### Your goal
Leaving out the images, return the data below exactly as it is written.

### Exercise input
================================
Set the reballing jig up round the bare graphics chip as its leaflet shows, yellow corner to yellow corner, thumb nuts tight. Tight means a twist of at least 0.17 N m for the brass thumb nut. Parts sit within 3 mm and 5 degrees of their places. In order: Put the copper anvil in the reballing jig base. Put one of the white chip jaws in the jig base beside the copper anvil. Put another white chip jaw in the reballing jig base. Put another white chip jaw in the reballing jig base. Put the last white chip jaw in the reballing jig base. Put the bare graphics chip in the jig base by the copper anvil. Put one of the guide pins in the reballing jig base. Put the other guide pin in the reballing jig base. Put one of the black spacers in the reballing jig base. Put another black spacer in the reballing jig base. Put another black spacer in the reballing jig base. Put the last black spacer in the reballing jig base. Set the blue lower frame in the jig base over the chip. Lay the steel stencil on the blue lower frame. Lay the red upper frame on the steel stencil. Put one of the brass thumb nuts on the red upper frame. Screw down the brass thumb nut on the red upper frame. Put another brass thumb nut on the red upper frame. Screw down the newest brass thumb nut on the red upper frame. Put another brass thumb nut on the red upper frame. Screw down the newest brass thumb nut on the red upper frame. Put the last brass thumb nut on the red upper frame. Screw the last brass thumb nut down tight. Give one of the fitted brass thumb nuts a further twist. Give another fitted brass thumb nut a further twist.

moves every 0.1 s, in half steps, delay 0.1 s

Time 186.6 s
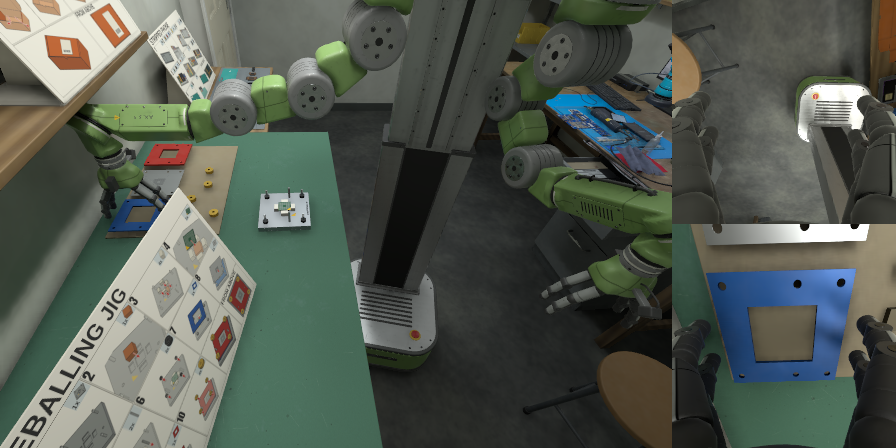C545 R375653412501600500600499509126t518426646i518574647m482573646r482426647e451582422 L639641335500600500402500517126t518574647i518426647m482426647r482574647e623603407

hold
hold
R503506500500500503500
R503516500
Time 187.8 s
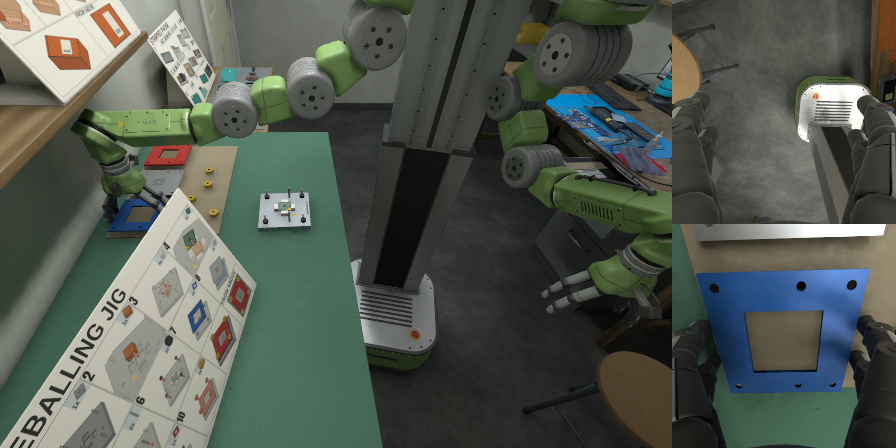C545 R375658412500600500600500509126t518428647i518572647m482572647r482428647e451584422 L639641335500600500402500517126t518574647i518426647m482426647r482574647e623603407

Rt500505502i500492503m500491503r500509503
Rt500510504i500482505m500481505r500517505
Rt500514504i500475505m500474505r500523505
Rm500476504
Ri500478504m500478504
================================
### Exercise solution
Set the reballing jig up round the bare graphics chip as its leaflet shows, yellow corner to yellow corner, thumb nuts tight. Tight means a twist of at least 0.17 N m for the brass thumb nut. Parts sit within 3 mm and 5 degrees of their places. In order: Put the copper anvil in the reballing jig base. Put one of the white chip jaws in the jig base beside the copper anvil. Put another white chip jaw in the reballing jig base. Put another white chip jaw in the reballing jig base. Put the last white chip jaw in the reballing jig base. Put the bare graphics chip in the jig base by the copper anvil. Put one of the guide pins in the reballing jig base. Put the other guide pin in the reballing jig base. Put one of the black spacers in the reballing jig base. Put another black spacer in the reballing jig base. Put another black spacer in the reballing jig base. Put the last black spacer in the reballing jig base. Set the blue lower frame in the jig base over the chip. Lay the steel stencil on the blue lower frame. Lay the red upper frame on the steel stencil. Put one of the brass thumb nuts on the red upper frame. Screw down the brass thumb nut on the red upper frame. Put another brass thumb nut on the red upper frame. Screw down the newest brass thumb nut on the red upper frame. Put another brass thumb nut on the red upper frame. Screw down the newest brass thumb nut on the red upper frame. Put the last brass thumb nut on the red upper frame. Screw the last brass thumb nut down tight. Give one of the fitted brass thumb nuts a further twist. Give another fitted brass thumb nut a further twist.

moves every 0.1 s, in half steps, delay 0.1 s

Time 186.6 s
C545 R375653412501600500600499509126t518426646i518574647m482573646r482426647e451582422 L639641335500600500402500517126t518574647i518426647m482426647r482574647e623603407

hold
hold
R503506500500500503500
R503516500
Time 187.8 s
C545 R375658412500600500600500509126t518428647i518572647m482572647r482428647e451584422 L639641335500600500402500517126t518574647i518426647m482426647r482574647e623603407

Rt500505502i500492503m500491503r500509503
Rt500510504i500482505m500481505r500517505
Rt500514504i500475505m500474505r500523505
Rm500476504
Ri500478504m500478504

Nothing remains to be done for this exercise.